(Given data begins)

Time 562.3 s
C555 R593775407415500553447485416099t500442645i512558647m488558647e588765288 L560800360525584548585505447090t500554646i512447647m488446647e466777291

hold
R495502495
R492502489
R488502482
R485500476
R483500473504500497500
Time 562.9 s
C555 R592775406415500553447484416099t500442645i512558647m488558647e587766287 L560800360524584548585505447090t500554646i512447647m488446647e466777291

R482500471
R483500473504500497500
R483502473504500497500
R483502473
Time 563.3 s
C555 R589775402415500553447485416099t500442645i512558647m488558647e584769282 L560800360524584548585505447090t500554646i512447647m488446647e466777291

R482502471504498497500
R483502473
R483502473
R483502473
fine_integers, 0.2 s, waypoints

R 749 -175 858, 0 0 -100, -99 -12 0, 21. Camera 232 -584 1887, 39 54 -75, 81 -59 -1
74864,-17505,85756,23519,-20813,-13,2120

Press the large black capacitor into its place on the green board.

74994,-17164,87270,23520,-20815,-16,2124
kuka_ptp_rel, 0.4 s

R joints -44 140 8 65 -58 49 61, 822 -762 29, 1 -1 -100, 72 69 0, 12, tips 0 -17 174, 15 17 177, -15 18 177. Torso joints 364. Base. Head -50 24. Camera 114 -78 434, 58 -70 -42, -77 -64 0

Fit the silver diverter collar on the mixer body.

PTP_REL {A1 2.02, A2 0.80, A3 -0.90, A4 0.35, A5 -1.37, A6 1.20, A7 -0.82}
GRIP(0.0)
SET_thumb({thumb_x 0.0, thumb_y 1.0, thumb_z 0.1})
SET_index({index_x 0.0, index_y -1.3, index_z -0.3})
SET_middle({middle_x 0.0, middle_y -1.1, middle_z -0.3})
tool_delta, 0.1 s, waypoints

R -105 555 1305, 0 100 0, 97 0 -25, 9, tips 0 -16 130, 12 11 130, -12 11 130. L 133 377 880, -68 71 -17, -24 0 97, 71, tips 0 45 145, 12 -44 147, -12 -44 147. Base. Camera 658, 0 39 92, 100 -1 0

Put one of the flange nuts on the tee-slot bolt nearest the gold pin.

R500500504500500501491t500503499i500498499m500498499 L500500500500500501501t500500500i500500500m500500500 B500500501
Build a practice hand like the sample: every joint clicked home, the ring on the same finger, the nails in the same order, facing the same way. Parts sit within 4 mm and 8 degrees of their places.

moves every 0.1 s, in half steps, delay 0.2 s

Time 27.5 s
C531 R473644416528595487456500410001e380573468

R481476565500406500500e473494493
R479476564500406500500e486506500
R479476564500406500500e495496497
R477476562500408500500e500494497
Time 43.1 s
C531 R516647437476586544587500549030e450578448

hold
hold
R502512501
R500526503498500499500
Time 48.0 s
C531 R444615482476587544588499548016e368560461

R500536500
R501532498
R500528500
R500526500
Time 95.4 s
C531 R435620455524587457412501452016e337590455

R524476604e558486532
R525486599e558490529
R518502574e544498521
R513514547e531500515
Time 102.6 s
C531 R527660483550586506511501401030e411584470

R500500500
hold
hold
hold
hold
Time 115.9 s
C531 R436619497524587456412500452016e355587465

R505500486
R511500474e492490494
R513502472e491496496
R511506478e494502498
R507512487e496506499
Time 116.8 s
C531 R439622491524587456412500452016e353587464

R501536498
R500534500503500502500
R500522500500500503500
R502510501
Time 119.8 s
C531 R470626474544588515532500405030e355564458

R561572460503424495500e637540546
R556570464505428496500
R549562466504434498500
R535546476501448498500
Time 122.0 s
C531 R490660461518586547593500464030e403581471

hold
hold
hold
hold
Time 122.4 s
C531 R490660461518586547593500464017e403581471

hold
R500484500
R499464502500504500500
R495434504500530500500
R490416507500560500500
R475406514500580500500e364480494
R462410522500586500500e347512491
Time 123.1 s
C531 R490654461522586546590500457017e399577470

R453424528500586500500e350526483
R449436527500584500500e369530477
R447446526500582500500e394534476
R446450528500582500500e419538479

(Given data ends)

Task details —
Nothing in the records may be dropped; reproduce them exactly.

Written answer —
Time 562.3 s
C555 R593775407415500553447485416099t500442645i512558647m488558647e588765288 L560800360525584548585505447090t500554646i512447647m488446647e466777291

hold
R495502495
R492502489
R488502482
R485500476
R483500473504500497500
Time 562.9 s
C555 R592775406415500553447484416099t500442645i512558647m488558647e587766287 L560800360524584548585505447090t500554646i512447647m488446647e466777291

R482500471
R483500473504500497500
R483502473504500497500
R483502473
Time 563.3 s
C555 R589775402415500553447485416099t500442645i512558647m488558647e584769282 L560800360524584548585505447090t500554646i512447647m488446647e466777291

R482502471504498497500
R483502473
R483502473
R483502473
fine_integers, 0.2 s, waypoints

R 749 -175 858, 0 0 -100, -99 -12 0, 21. Camera 232 -584 1887, 39 54 -75, 81 -59 -1
74864,-17505,85756,23519,-20813,-13,2120

Press the large black capacitor into its place on the green board.

74994,-17164,87270,23520,-20815,-16,2124
kuka_ptp_rel, 0.4 s

R joints -44 140 8 65 -58 49 61, 822 -762 29, 1 -1 -100, 72 69 0, 12, tips 0 -17 174, 15 17 177, -15 18 177. Torso joints 364. Base. Head -50 24. Camera 114 -78 434, 58 -70 -42, -77 -64 0

Fit the silver diverter collar on the mixer body.

PTP_REL {A1 2.02, A2 0.80, A3 -0.90, A4 0.35, A5 -1.37, A6 1.20, A7 -0.82}
GRIP(0.0)
SET_thumb({thumb_x 0.0, thumb_y 1.0, thumb_z 0.1})
SET_index({index_x 0.0, index_y -1.3, index_z -0.3})
SET_middle({middle_x 0.0, middle_y -1.1, middle_z -0.3})
tool_delta, 0.1 s, waypoints

R -105 555 1305, 0 100 0, 97 0 -25, 9, tips 0 -16 130, 12 11 130, -12 11 130. L 133 377 880, -68 71 -17, -24 0 97, 71, tips 0 45 145, 12 -44 147, -12 -44 147. Base. Camera 658, 0 39 92, 100 -1 0

Put one of the flange nuts on the tee-slot bolt nearest the gold pin.

R500500504500500501491t500503499i500498499m500498499 L500500500500500501501t500500500i500500500m500500500 B500500501
Build a practice hand like the sample: every joint clicked home, the ring on the same finger, the nails in the same order, facing the same way. Parts sit within 4 mm and 8 degrees of their places.

moves every 0.1 s, in half steps, delay 0.2 s

Time 27.5 s
C531 R473644416528595487456500410001e380573468

R481476565500406500500e473494493
R479476564500406500500e486506500
R479476564500406500500e495496497
R477476562500408500500e500494497
Time 43.1 s
C531 R516647437476586544587500549030e450578448

hold
hold
R502512501
R500526503498500499500
Time 48.0 s
C531 R444615482476587544588499548016e368560461

R500536500
R501532498
R500528500
R500526500
Time 95.4 s
C531 R435620455524587457412501452016e337590455

R524476604e558486532
R525486599e558490529
R518502574e544498521
R513514547e531500515
Time 102.6 s
C531 R527660483550586506511501401030e411584470

R500500500
hold
hold
hold
hold
Time 115.9 s
C531 R436619497524587456412500452016e355587465

R505500486
R511500474e492490494
R513502472e491496496
R511506478e494502498
R507512487e496506499
Time 116.8 s
C531 R439622491524587456412500452016e353587464

R501536498
R500534500503500502500
R500522500500500503500
R502510501
Time 119.8 s
C531 R470626474544588515532500405030e355564458

R561572460503424495500e637540546
R556570464505428496500
R549562466504434498500
R535546476501448498500
Time 122.0 s
C531 R490660461518586547593500464030e403581471

hold
hold
hold
hold
Time 122.4 s
C531 R490660461518586547593500464017e403581471

hold
R500484500
R499464502500504500500
R495434504500530500500
R490416507500560500500
R475406514500580500500e364480494
R462410522500586500500e347512491
Time 123.1 s
C531 R490654461522586546590500457017e399577470

R453424528500586500500e350526483
R449436527500584500500e369530477
R447446526500582500500e394534476
R446450528500582500500e419538479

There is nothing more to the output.